用SQL的方式表达下吧(在R中作为示例)
# 户主及配偶&男
t1 <- sqldf(“SELECT hhid, edu AS edu1 FROM tbl WHERE pline IN (1 , 2) AND gender = 0”)
# 户主及配偶&女
t2 <- sqldf(“SELECT hhid, edu AS edu2 FROM tbl WHERE pline IN (1 , 2) AND gender = 1”)
# 户主之子
t6M <- sqldf(“SELECT hhid, edu AS edu6m FROM tbl WHERE pline =6 AND gender = 0”)
# 户主之女
t6F <- sqldf(“SELECT hhid, edu AS edu6f FROM tbl WHERE pline =6 AND gender = 1”)
# 户主之媳
t7F <- sqldf(“SELECT hhid, edu AS edu7f FROM tbl WHERE pline =7 AND gender = 1”)
# 户主之婿
t7M <- sqldf(“SELECT hhid, edu AS edu7m FROM tbl WHERE pline =7 AND gender = 0”)
# 户主之孙子女
t8 <- sqldf(“SELECT hhid, edu AS edu8 FROM tbl WHERE pline =8”)
# 数据合并
dat <- merge(t1, t2, by = 'hhid', all.x = T)

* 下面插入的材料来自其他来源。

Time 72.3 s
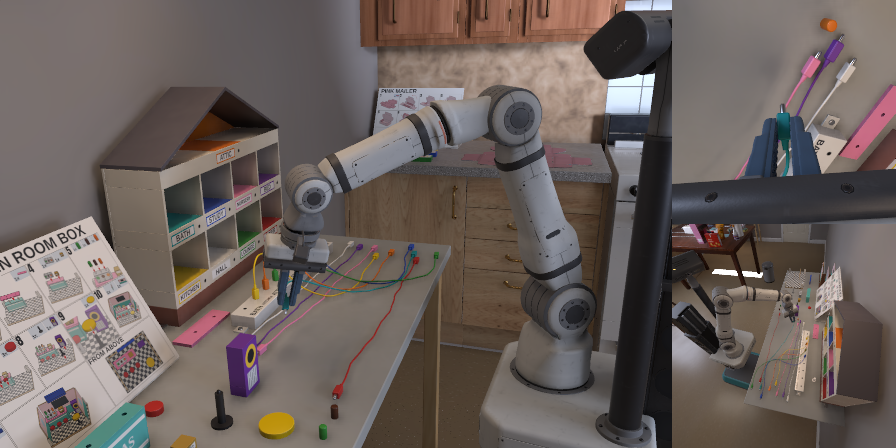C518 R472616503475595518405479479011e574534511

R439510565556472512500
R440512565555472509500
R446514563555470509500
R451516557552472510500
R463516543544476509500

dat <- merge(dat, t6M, by = 'hhid', all.x = T)
dat <- merge(dat, t6F, by = 'hhid', all.x = T)
dat <- merge(dat, t7M, by = 'hhid', all.x = T)
dat <- merge(dat, t7F, by = 'hhid', all.x = T)
dat <- merge(dat, t8, by = 'hhid', all.x = T)
这种方式按照家庭,把人口结构给体现出来了(同一个家庭中,子女的关系是不唯一的,6/7标签的,对应标签为8,无法完全准确判断是否子女关系啊,和人口普查统计的数据格式还是有一些差别的吧)
如上的这种数据格式,可能便于分析。
不用SQL表达,直接用R的方式修改如下:
t1 <- subset(tbl, (pline %in% c(1, 2)) & (gender = 0), select = c(hhid, edu))
names(t1) <- c('hhid', 'edu1')
或者用tidyverse包来搞
t1 <- (tbl %>% filter(pline %in% c(1, 2), gender = 0) %>% select(hhid, edu))
names(t1) <- c('hhid', 'edu1')
其他类似
############################################################
如果要把两代家庭,和三代家庭的分开,也可以用拆分数据的方式得到
比如两代和三代的分类
tftyp2 <- sqldf("SELECT hhid, MAX(pline) AS ftype FROM tbl GROUP BY hhid HAVING MAX(pline) IN (6, 7)")
tftyp3 <- sqldf("SELECT hhid, MAX(pline) AS ftype FROM tbl GROUP BY hhid HAVING MAX(pline) = 8")
基本思路是不管咋折腾,围绕hhid来弄,用pline识别结构(如果设计数据的时候,性别包含在pline中可能会更加方便点,是不是为了体现男女平等,所以没明确规定吧)
|